Understanding Feature Importance After Clustering

Introduction

Once clustering is complete, understanding which features differentiate each cluster is crucial for interpretation. This blog post explores multiple ways to attribute feature importance to clusters and presents a worked example using k-means clustering and decision tree-based feature importance.

Methods for Identifying Important Features

Several approaches can be used to determine which features define each cluster:

Feature Distributions per Cluster

Compute mean, median, or standard deviation per cluster.
Compare distributions using boxplots or violin plots.

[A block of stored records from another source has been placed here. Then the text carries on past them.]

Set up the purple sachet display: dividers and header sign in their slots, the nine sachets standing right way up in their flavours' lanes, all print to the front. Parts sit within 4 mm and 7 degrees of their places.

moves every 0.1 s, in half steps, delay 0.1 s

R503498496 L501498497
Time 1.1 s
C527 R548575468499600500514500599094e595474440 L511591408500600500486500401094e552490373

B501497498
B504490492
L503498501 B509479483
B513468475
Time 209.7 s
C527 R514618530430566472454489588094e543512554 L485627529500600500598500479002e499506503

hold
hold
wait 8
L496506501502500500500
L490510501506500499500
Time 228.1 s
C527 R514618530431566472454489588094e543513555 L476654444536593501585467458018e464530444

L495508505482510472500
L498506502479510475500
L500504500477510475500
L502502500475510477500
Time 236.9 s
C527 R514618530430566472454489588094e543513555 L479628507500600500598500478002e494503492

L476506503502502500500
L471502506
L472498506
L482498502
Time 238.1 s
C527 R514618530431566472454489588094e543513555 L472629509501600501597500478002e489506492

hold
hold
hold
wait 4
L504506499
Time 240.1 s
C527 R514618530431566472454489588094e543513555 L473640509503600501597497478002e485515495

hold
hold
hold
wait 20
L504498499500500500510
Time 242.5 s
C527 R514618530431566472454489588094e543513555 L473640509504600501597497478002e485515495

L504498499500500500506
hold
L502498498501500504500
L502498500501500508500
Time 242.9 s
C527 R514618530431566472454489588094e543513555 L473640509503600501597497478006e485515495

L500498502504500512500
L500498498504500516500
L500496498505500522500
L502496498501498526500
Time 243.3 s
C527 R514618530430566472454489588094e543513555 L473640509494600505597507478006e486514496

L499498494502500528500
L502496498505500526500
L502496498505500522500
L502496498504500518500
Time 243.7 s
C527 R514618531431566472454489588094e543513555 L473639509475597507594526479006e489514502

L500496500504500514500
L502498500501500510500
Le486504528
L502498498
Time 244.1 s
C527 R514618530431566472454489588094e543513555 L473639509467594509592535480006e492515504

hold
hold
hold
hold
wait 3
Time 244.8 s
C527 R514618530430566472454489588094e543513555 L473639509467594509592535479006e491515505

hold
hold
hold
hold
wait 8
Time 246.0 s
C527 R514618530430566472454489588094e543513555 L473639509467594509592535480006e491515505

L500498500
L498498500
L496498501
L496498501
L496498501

Feature Importance via Decision Trees

Train a decision tree classifier on cluster labels.
Extract feature importances from the trained model.

Permutation Importance

Shuffle each feature and measure its impact on cluster assignments using a trained classifier.

SHAP (SHapley Additive exPlanations)

Train a model to predict cluster labels and use SHAP values for feature importance.

PCA or t-SNE Contributions

If PCA or t-SNE was used, examine which features contribute most to the components.

Worked Example: Finding Discriminative Features After Clustering

We will apply k-means clustering to the famous Iris dataset and use a decision tree to find the most discriminative features for each cluster.

Code

import numpy as np
import pandas as pd
import matplotlib.pyplot as plt
from sklearn.cluster import KMeans
from sklearn.datasets import load_iris
from sklearn.tree import DecisionTreeClassifier
from sklearn.metrics import accuracy_score
import seaborn as sns

# Load dataset
iris = load_iris()
X = pd.DataFrame(iris.data, columns=iris.feature_names)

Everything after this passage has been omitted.